A complement protein attacking an invader.

The complement system is a biochemical cascade which helps clear pathogens from an organism. It is part of the larger immune system that is not adaptable and does not change over the course of an individual's lifetime; as such it belongs to the innate immune system. However, it can be recruited and brought into action by the adaptive immune system.

The complement system consists of a number of small proteins found in the blood, normally circulating as inactive zymogens. When stimulated by one of several triggers, proteases in the system cleave specific proteins to release cytokines and initiate an amplifying cascade of further cleavages.

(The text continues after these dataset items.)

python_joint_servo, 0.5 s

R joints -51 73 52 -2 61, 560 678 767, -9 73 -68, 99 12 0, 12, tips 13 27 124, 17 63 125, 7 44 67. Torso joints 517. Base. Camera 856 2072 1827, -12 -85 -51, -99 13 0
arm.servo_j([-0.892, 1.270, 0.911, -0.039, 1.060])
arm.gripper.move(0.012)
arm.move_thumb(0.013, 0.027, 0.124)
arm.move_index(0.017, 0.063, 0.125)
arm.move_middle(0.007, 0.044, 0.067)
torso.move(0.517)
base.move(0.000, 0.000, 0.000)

The end result of this activation cascade is massive amplification of the response and activation of the cell-killing membrane attack complex. Over 20 proteins and protein fragments make up the complement system, including serum proteins, serosal proteins, and cell membrane receptors. These proteins are synthesized mainly in the liver, and they account for about 5% of the globulin fraction of blood serum.

Three biochemical pathways activate the complement system: the classical complement pathway, the alternative complement pathway, and the mannose-binding lectin pathway.[1]


In the late 19th century, blood serum was found to contain a "factor" or "principle" which was capable of killing bacteria. In 1896, Jules Bordet, a young Belgian scientist in Paris at the Pasteur Institute, demonstrated that this principle could be analyzed into two components: a heat-stable and a heat-labile component. (Heat-labile meaning that it lost its effectiveness if the serum was heated.) The heat-stable component was found to confer immunity against specific microorganisms, while the heat-labile component was found to be responsible for the non-specific antimicrobial activity conferred by all normal serum. This heat-labile component is what we now call "complement".

The term "complement" was introduced by Paul Ehrlich in the late 1890s, as part of his larger theory of the immune system. According to this theory, the immune system consists of cells which have specific receptors on their surface to recognize antigens. Upon immunization with an antigen, more of these receptors are formed, and they are then shed from the cells to circulate in the blood. These receptors, which we now call "antibodies", were called by Ehrlich "amboceptors" to emphasize their bifunctional binding capacity: they recognize and bind to a specific antigen, but they also recognize and bind to the heat-labile antimicrobial component of fresh serum. Ehrlich therefore named this heat-labile component "complement", because it is something in the blood which "complements" the cells of the immune system.

Ehrlich believed that each antigen-specific amboceptor had its own specific complement, while Bordet believed that there is only one type of complement. In the early 20th century, this controversy was resolved when it was understood that complement can act in combination with specific antibodies, or on its own in a non-specific way.


The C1 protein, showing subunits C1r, C1s, and the C1q tails.

The three pathways all generate homologous variants of the protease C3-convertase. The classical complement pathway typically requires antibodies for activation (specific immune response), while the alternative and mannose-binding lectin pathways can be activated by C3 hydrolysis or antigens without the presence of antibodies (non-specific immune response). In all three pathways, a C3-convertase cleaves and activates component C3, creating C3a and C3b and causing a cascade of further cleavage and activation events. C3b binds to the surface of pathogens leading to greater internalization by phagocytic cells by opsonization. C5a is an important chemotactic protein, helping recruit inflammatory cells. Both C3a and C5a have anaphylatoxin activity, directly triggering degranulation of mast cells as well as increasing vascular permeability and smooth muscle contraction. C5b initiates the membrane attack pathway, which results in the membrane attack complex (MAC), consisting of C5b, C6, C7, C8, and polymeric C9.[2] MAC is the cytolytic endproduct of the complement cascade; it forms a transmembrane channel, which causes osmotic lysis of the target cell. Kupffer cells and other macrophage cell types help clear complement-coated pathogens. As part of the innate immune system, elements of the complement cascade can be found in species earlier than vertebrates; most recently in the protostome horseshoe crab species, putting the origins of the system back further than was previously thought.

Classical pathway

The classical and alternative complement pathways.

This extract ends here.